Gaining weight in a healthy way at 18 years old involves a few key strategies centered around your diet and lifestyle. First, focus on consuming more calories than your body burns, but ensure these calories come from nutritious sources. Aim to incorporate calorie-dense foods into your meals, such as nuts, seeds, avocados, and whole grains. Protein is important for building muscle too, so adding more lean protein sources like chicken, fish, eggs, and legumes can be beneficial. Try to spread your meals into five to six smaller ones throughout the day rather than sticking to three large meals. This helps ensure you’re steadily supplying your body with the nutrients it needs to grow.

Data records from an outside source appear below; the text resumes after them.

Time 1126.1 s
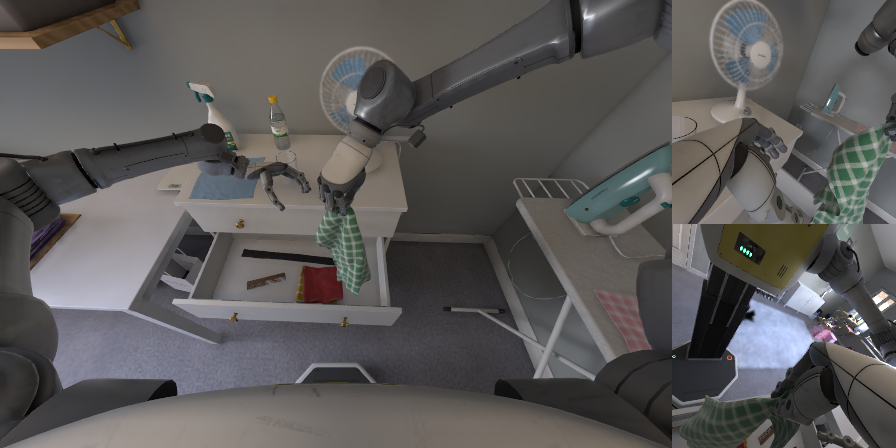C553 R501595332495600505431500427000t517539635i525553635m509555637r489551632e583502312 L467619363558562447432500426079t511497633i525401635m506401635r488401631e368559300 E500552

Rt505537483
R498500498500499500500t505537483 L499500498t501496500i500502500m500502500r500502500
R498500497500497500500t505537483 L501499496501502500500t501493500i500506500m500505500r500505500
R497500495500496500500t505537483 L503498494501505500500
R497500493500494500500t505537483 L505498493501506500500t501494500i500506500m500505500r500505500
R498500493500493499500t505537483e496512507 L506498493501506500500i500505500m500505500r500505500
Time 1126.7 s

Apart from diet, incorporate strength training exercises into your routine. Building muscle can help increase your weight gain and also provide a healthier physique. Focus on exercises that use weights or resistance bands, such as squats, lunges, and push-ups. Remember to balance exercise with adequate rest, so aim for at least 7-9 hours of sleep per night as it aids recovery and growth.
Given your height and gender, a healthy weight can vary, but a BMI (Body Mass Index) between 18.5 to 24.9 is generally considered healthy for adults. You might find BMI online calculators useful to estimate where you stand. If you’re significantly below this range, it might be a good idea to talk to a healthcare provider to rule out any underlying issues that might be affecting your weight. Unexplained weight gain can sometimes be linked to medical conditions such as thyroid problems or metabolic issues, so if weight gain is surprisingly resistant to these lifestyle changes, a professional assessment can be helpful.
Keep in mind that these tips are a general guide—personalized advice from a healthcare provider considering your specific health needs would be more precise. It’s often about trial and error to see what works best for your body type and lifestyle, but consistency is key in seeing long-term results.